United States District Court, E.D. Pennsylvania

October 11, 2019

KEYBANK NATIONAL ASSOCIATION, et al., Plaintiffs,
v.
FLEETWAY LEASING COMPANY, et al., Defendants, AND 1ST SOURCE BANK, Intervenor Plaintiff, AND SANTANDER BANK, Intervenor Defendant.

          MEMORANDUM

          Paul S. Diamond, J.

         The Third Circuit has remanded this matter so that I may determine whether again to appoint William T. Hangley as Receiver pendente lite or let Mr. Hangley's existing appointment expire. (See Order, KeyBank Nat'l Ass'n v. Fleetway, No. 18-2822 (3d Cir. Sept. 13, 2018).) One creditor makes baseless, ill-considered objections, which I will overrule.

         I. PROCEDURAL HISTORY

         On February 14, 2018, Secured Creditor KeyBank filed a Complaint against Fleetway Leasing Company and FMC3, LLC (a related entity), alleging malfeasance by the Stamps family (Fleetway's owners), and seeking recovery of monies owed, appointment of a receiver, and relief from the Fleetway Entities' fraudulent misrepresentations that induced KeyBank to extend credit. (Doc. No. 1.) Contractually, KeyBank had the “right to have a receiver appointed” if Fleetway defaulted on its credit agreements. (Commercial Security Agreement, Ex. E to Amended Complaint, Doc. No. 32-1.)

         Two additional creditor banks-Santander and 1st Source-subsequently intervened. (Doc. Nos. 7, 11, 18.) 1st Source then filed its own Complaint against Fleetway, FMC2, Inc. (another Fleetway entity), and William, Carole, and Eric Stamps. (Doc. No. 21.)

         In February and April 2018, Santander and KeyBank filed separate Confession of Judgment Complaints against the Stampses for amounts due under the guaranties that William, Carole, and Eric Stamps had given in connection with loans to the Fleetway Entities. (Compl., Doc. No. 1, Civ. No. 18-1303; Compl., Doc. No. 1, Civ. No. 18-1559; Compl., Doc. No. 1, Civ. No. 18-1560.) Judgments by Confession were subsequently entered against the Stampses in amounts ranging from $7 to $10 million. (Doc. No. 3, Civ. No. 18-1303; Doc. No. 8, Civ. No. 18-1559; Doc. No. 8, Civ. No. 18-1560.)

         On February 15, 2018, KeyBank asked Judge McHugh (to whom this matter was then assigned) to appoint a receiver. (See Motion for Appointment of Receiver, Doc. No. 3.) In addition to Fleetway's default, KeyBank noted the company's financial distress and alleged ongoing mismanagement of the vehicles that served as the Banks' collateral. (Doc.
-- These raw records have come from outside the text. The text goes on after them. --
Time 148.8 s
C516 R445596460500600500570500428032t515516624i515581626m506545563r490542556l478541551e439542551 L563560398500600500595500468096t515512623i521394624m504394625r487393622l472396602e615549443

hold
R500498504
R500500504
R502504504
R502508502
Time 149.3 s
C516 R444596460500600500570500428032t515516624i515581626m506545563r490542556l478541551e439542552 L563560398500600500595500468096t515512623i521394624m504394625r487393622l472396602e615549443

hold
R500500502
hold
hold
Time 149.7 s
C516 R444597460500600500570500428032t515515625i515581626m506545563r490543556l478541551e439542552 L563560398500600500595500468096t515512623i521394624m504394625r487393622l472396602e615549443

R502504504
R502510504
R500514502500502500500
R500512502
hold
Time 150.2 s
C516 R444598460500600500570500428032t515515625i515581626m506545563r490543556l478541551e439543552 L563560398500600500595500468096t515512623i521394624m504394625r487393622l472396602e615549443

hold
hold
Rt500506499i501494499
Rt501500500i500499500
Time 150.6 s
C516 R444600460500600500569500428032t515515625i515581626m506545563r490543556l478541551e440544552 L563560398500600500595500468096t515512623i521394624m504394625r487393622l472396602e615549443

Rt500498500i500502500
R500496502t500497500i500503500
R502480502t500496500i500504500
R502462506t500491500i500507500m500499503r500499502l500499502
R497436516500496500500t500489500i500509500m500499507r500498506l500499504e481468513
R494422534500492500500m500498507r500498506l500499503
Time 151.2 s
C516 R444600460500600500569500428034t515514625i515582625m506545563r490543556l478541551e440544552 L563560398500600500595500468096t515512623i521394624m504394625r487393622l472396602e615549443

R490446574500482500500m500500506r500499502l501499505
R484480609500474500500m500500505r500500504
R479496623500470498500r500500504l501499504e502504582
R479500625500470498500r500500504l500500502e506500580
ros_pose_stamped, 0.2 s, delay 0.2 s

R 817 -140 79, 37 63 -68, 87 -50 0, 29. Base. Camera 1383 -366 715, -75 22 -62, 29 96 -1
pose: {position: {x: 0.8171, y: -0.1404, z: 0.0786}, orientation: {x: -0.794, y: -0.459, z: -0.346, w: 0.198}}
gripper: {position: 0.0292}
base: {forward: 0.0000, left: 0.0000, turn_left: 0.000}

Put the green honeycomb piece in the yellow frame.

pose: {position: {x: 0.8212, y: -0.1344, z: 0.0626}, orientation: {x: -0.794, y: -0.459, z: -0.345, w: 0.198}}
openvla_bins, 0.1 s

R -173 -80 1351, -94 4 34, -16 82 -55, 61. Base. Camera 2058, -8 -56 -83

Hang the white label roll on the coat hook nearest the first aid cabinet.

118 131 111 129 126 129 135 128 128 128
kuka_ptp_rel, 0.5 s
No. 3.)

         On February 27, 2018, Judge McHugh held a hearing attended by Fleetway's Secured Creditors: KeyBank, Santander, TD Bank, PNC, and 1st Source. (See Feb. 27, 2018 Hr'g Tr., Doc. No. 24.) The Banks alleged that the Stampses were self-dealing, misrepresenting Fleetway's finances, and paying “favored” unsecured creditors over the Banks, which were contractually entitled to be paid first. KeyBank told Judge McHugh: “we've got a number of different banks here, with different interests, all at the same-or much of the same collateral that, clearly and admittedly, is not going to cover all of the outstanding debt.” (Id. at 20.) KeyBank thus asked Judge McHugh to appoint a receiver: “somebody who's overarching, reporting to the Court, and also beholden to everybody, and not reporting up to the principals of the defendants.” (Id. at 20- 21.) 1st Source was similarly concerned: “[T]here's $35 million that are owed, in the aggregate, to these secured lenders. And pats on the back and notions of, you know, we'll take care of you, simply won't suffice.” (Id. at 37.)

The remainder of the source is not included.